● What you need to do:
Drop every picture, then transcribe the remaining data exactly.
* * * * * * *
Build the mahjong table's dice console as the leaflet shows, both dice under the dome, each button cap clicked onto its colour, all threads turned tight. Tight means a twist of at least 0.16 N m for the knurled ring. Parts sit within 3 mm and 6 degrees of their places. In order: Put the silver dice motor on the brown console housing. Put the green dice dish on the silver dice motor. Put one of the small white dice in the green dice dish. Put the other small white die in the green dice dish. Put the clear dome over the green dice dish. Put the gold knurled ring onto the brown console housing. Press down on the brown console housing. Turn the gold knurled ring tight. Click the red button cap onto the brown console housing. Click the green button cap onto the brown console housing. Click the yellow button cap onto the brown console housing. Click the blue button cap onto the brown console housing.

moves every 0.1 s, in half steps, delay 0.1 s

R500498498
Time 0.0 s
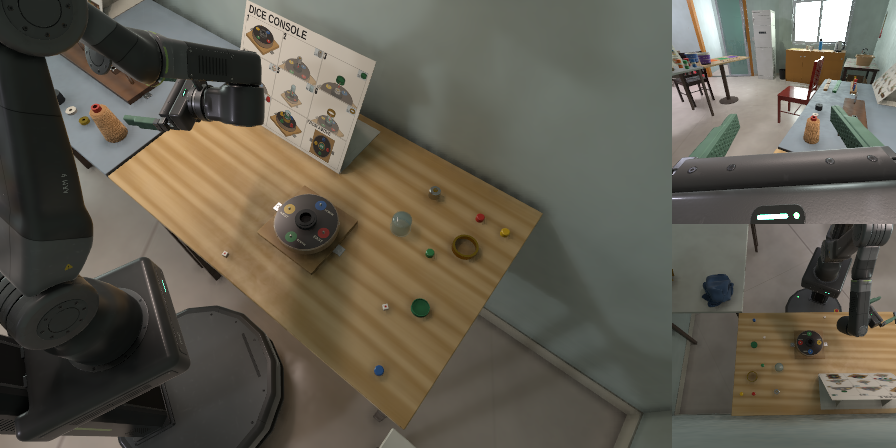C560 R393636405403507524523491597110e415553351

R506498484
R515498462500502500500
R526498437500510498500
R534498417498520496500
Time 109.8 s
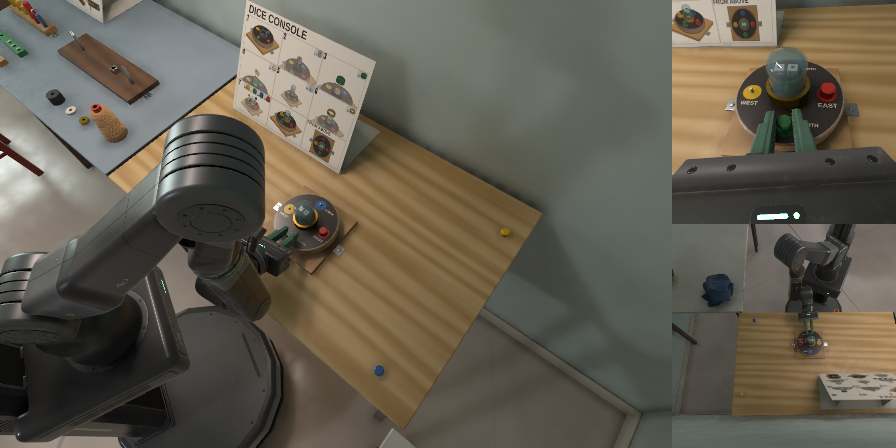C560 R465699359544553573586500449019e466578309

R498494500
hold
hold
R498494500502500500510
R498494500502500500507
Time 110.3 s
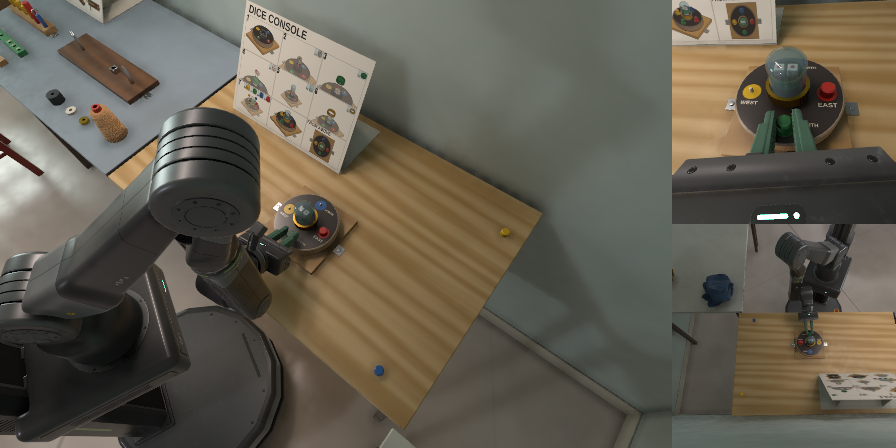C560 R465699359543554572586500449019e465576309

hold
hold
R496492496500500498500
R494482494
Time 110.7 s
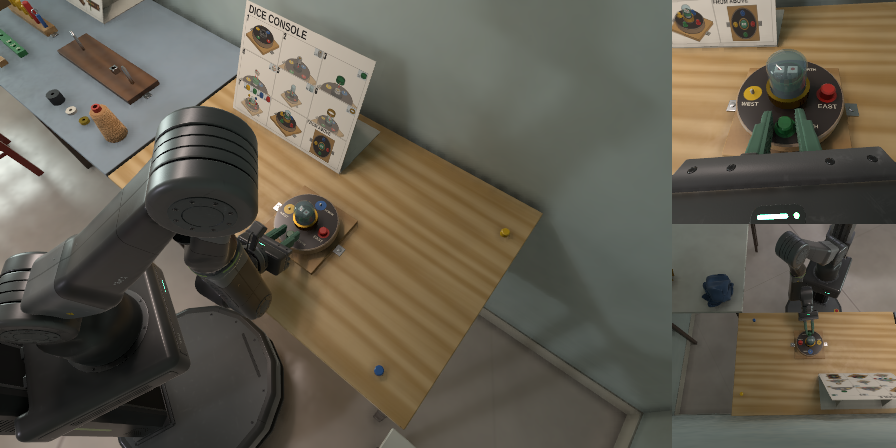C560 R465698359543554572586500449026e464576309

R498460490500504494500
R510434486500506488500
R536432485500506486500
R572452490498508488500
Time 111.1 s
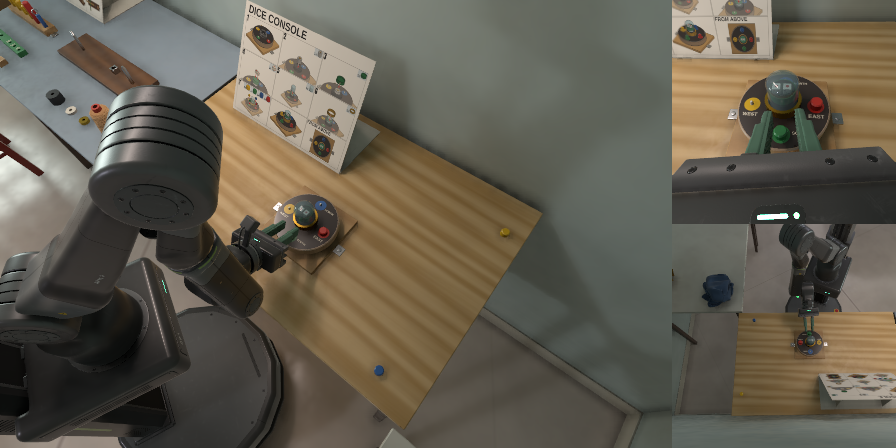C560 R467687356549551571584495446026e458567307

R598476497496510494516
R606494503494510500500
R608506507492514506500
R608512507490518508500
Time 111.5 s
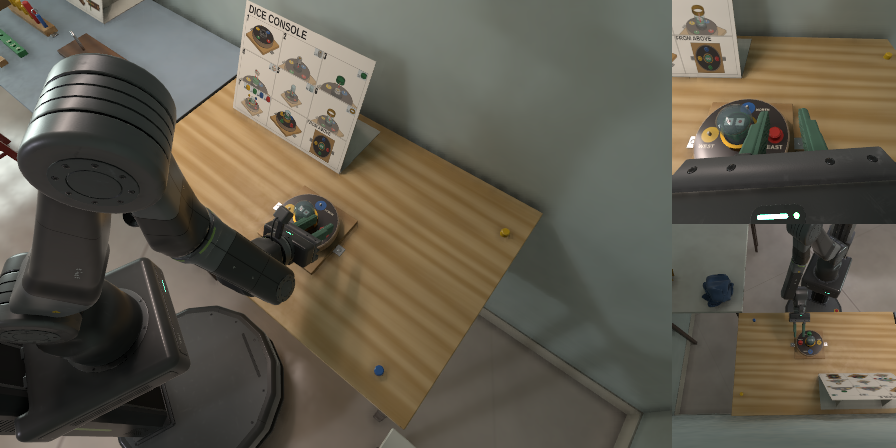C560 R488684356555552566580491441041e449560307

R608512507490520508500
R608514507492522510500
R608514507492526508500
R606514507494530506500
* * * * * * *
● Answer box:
Build the mahjong table's dice console as the leaflet shows, both dice under the dome, each button cap clicked onto its colour, all threads turned tight. Tight means a twist of at least 0.16 N m for the knurled ring. Parts sit within 3 mm and 6 degrees of their places. In order: Put the silver dice motor on the brown console housing. Put the green dice dish on the silver dice motor. Put one of the small white dice in the green dice dish. Put the other small white die in the green dice dish. Put the clear dome over the green dice dish. Put the gold knurled ring onto the brown console housing. Press down on the brown console housing. Turn the gold knurled ring tight. Click the red button cap onto the brown console housing. Click the green button cap onto the brown console housing. Click the yellow button cap onto the brown console housing. Click the blue button cap onto the brown console housing.

moves every 0.1 s, in half steps, delay 0.1 s

R500498498
Time 0.0 s
C560 R393636405403507524523491597110e415553351

R506498484
R515498462500502500500
R526498437500510498500
R534498417498520496500
Time 109.8 s
C560 R465699359544553573586500449019e466578309

R498494500
hold
hold
R498494500502500500510
R498494500502500500507
Time 110.3 s
C560 R465699359543554572586500449019e465576309

hold
hold
R496492496500500498500
R494482494
Time 110.7 s
C560 R465698359543554572586500449026e464576309

R498460490500504494500
R510434486500506488500
R536432485500506486500
R572452490498508488500
Time 111.1 s
C560 R467687356549551571584495446026e458567307

R598476497496510494516
R606494503494510500500
R608506507492514506500
R608512507490518508500
Time 111.5 s
C560 R488684356555552566580491441041e449560307

R608512507490520508500
R608514507492522510500
R608514507492526508500
R606514507494530506500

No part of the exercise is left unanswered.